The children have trouble breathing and their eyeglasses fog when they’re wearing masks, they said. They lose important socialization skills, they said. They argued that the mask requirement is harassment and discriminatory when there’s no written policy to back it up.
One man said watching kids wearing masks was “like watching the walking dead.” Another parent complained about the anonymity and “loss of self” among children wearing masks.
Another parent said her straight A student has a lowered immune system as a result of wearing masks all last year. But his doctor said he couldn’t get a mask exemption because he didn’t have a chronic condition, the parent said.
The public’s comments sometimes ranged far from the mask debate into other national culture war hot buttons, from the joint chiefs of staff being investigated for treason, to critical race theory, to social justice themes in textbooks.
Fisher eventually ended the meeting even as others still awaited to speak. He said he was in his mid 70s and wears a mask out of courtesy for those who might be concerned about Covid.
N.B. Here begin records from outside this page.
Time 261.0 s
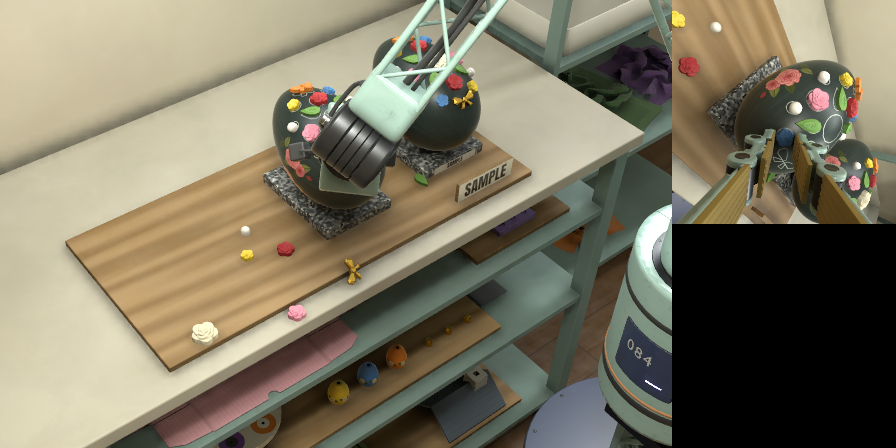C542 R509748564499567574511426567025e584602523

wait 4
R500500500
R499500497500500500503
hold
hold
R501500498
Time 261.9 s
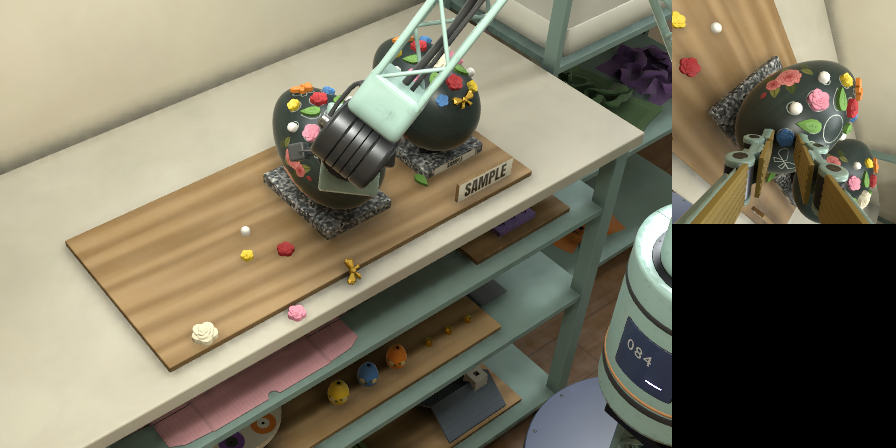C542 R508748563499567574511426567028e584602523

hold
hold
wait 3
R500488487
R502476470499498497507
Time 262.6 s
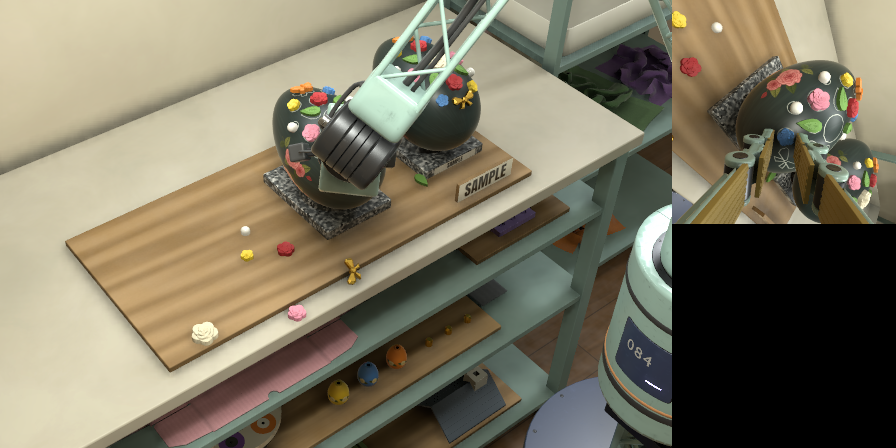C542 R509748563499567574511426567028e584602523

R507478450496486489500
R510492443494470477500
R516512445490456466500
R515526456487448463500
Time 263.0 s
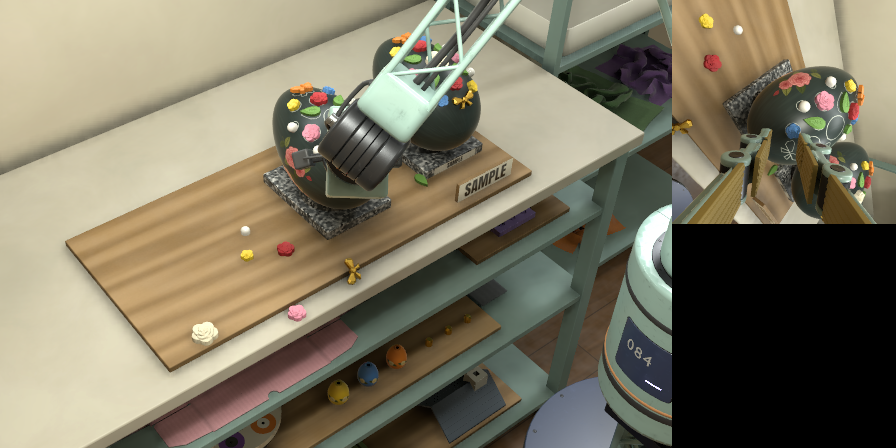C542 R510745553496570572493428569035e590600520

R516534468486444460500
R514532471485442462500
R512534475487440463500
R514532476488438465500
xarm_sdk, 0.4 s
He said critical race theory is not being taught at DV. A speaker suggested the curriculum committee put extra copies of proposed new books in the local library before they are adopted so that community members can look through them. Fisher said he would bring this up at the next budget meeting.
A man who identified himself as a 13-year combat Air Force veteran said he wants DV students to be independent thinkers, not mask wearers and followers.
“Let’s get one thing clear here,” he said. “We will not get violent. We will not threaten the school board or their families. However, we’re not going anywhere. We will not be silenced. We will not comply with this mask mandate. We will no longer comply with contact tracing. We will bring our students to school without masks.”
Replacing Jack O’Leary
Bell said the school board has 30 days to pick a replacement for longtime member Jack O’Leary, who earlier this month resigned without explanation in the middle of his four-year term. Otherwise, a Pike County judge will pick the new member, he said.
Bell said candidates may be interviewed in a public session.
Fisher said he wanted a list of candidates with a short resume for each so that board members could cull them at the next meeting. The board will hold its work session to Oct. 7 to stay within the 30-day limit, he said.
The new appointee will serve through 2023.